Model trainer 415 uses loss 703 to iteratively update the parameters of tokenizer model 424. In some embodiments, model trainer 415 uses various optimization algorithms, such as adaptive moment estimation (Adam), weighted Adam (AdamW) with a cosine annealing learning rate schedule, and/or the like. In some embodiments, model trainer 415 begins the training with a linear warm-up phase over a fixed number of steps (e.g., 10,000 steps) to stabilize early learning dynamics. In some examples, model trainer 415 uses an initial learning rate in the range of 2×10−4 to 5×10−4, depending on the architecture of tokenizer model 424 and dataset size of video data 417. In some embodiments, model trainer 415 uses gradient clipping to maintain numerical stability and prevent exploding gradients, especially when training with deep recurrent attention modules, such as Mamba. In some examples, model trainer 415 uses mixed-precision training using automatic mixed precision (AMP) to improve training throughput and reduce GPU memory consumption. In some embodiments, model trainer 415 uses one or more checkpointing and early stopping criteria based on a validation set included in video data 417. In some embodiments, model trainer 415 stops training after a fixed number of steps (e.g., 500,000) or when the validation reconstruction quality does not improve for a predefined number of evaluation intervals (e.g., no improvement in 10 consecutive checkpoints). Additional stopping criteria include convergence of codebook usage statistics or token entropy reaching a stable threshold. In some embodiments, model trainer 415 maintains exponential moving averages (EMA) of the parameters of tokenizer model 415 to stabilize training and improve final evaluation performance. In some embodiments, model trainer 415 stores the trained tokenizer model 424 in data store 420 or elsewhere.
FIG. 8 is a more detailed illustration of video generation application 446, according to various embodiments. As shown, video generation application 446 includes, without limitation, video token generator 801 and trained tokenizer model 424. Trained tokenizer model 424 includes, without limitation, quantizer 426 and decoder 427. In operation, video generation application 446 uses video token generator 801 to process conditions 802 and generates one or more latent embeddings 503. Quantizer 426 processes latent embeddings 503 and generates quantized latent embeddings 504. Decoder 427 processes quantized latent embeddings 504 and generates reconstructed video frames 502. Video generation application 446 processes reconstructed video frames 502 and generates generated video frames 803.
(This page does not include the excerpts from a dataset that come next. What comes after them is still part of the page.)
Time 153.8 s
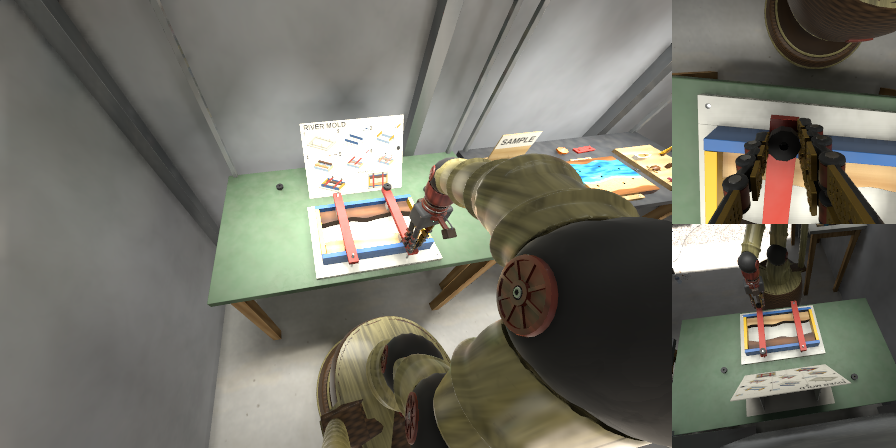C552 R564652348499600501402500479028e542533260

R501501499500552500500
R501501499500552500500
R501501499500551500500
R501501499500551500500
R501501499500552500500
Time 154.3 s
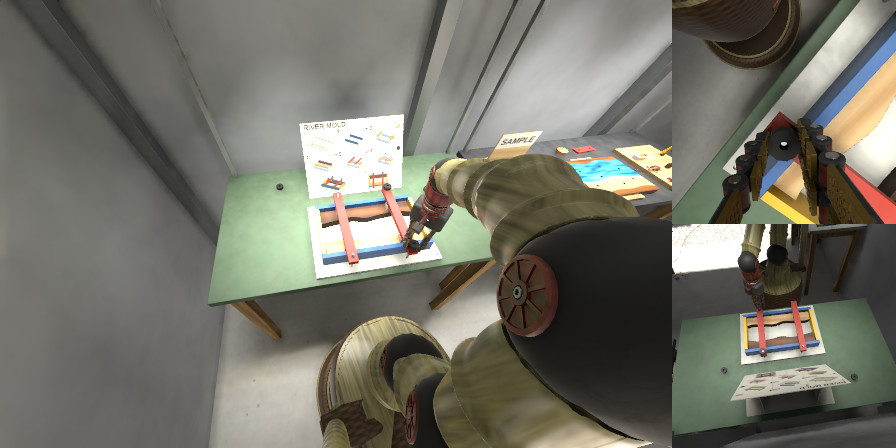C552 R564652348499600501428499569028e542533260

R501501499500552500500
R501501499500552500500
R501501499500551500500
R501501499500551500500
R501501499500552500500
Video generation application 446 uses quantizer 426 and decoder 427 included in the trained tokenizer model 424 to process one or more conditions 802 received from one or more I/O devices and generate one or more generated video frames 803. In some embodiments, video generation application 336 includes a pre-trained video token generator, such as an autoregressive transformer or a diffusion-based sampler, that processes conditions 802 and generates one or more latent embeddings 503. Quantizer 426 processes each latent embedding 503 and maps each latent embedding 503 to a corresponding quantized latent embedding 504 in a learned latent space, translating symbolic representations into compressed spatiotemporal features. Decoder 427 then processes the sequence of quantized latent embeddings 504 to generate reconstructed video frames 502. Video generation application 446 processes reconstructed video frames 502 and generates generated video frames 803. In some embodiments, video generation application 446 applies one or more post-processing operations such as temporal smoothing, frame alignment, or resolution adjustment, and composes reconstructed video frames 502 into a continuous video stream included in generated video frames 803.
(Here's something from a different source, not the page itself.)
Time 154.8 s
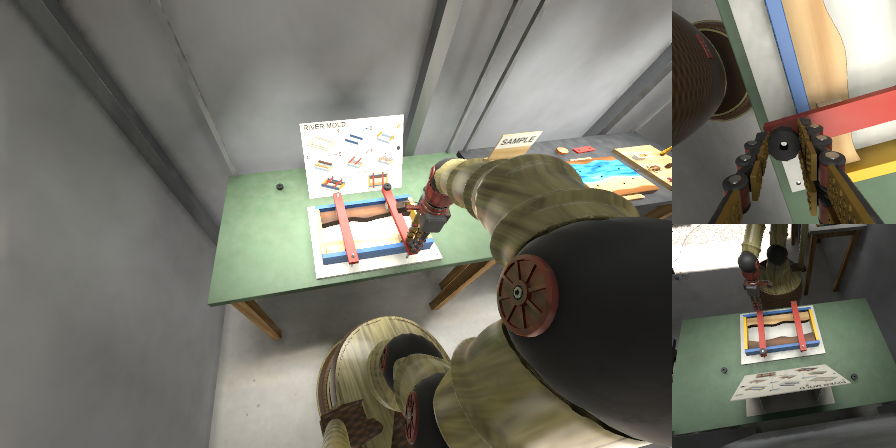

FIG. 9 is a flow diagram of method steps for generating reconstructed video frames 502, according to various embodiments. Although the method steps are described in conjunction with the systems of FIGS. 1-8, persons skilled in the art will understand that any system configured to perform the method steps in any order falls within the scope of the present disclosure.
As shown, a method 900 begins at step 901 where encoder 425 receives video frames 501. In some embodiments, video frames 501 are received from at least one of one or more I/O devices or video data 417.
At step 902, encoder 425 generates latent embeddings 503 based on video frames 501. In some embodiments, encoder 425 includes, without limitation, patchify module 510, spatial-temporal Mamba module 511, patchify module 512, token pooling module 513, spatial-temporal Mamba module 514, patchify module 515, token pooling module 516, and spatial-temporal Mamba module 517. Patchify module 510 processes video frames 501 and generates patched tokens 551. Spatial-temporal Mamba module 511 processes patched tokens 551 and generates processed patched tokens 552. Patchify module 512 processes processed patched tokens 552 and generates patched tokens 553. Token pooling module 513 processes patched tokens 553 and processed patched tokens 552 and generates pooled tokens 554. Spatial-temporal Mamba module 514 processes pooled tokens 554 and generates one or more processed pooled tokens 555. Patchify module 515 processes processed pooled tokens 555 and generates patched tokens 556. Token pooling module 516 processes patched tokens 556 and processed pooled tokens 555 and generates pooled tokens 557. Spatial-temporal Mamba module 517 processes pooled tokens 557 and generates latent embeddings 503. Step 902 is described in greater detail in conjunction with FIG. 10.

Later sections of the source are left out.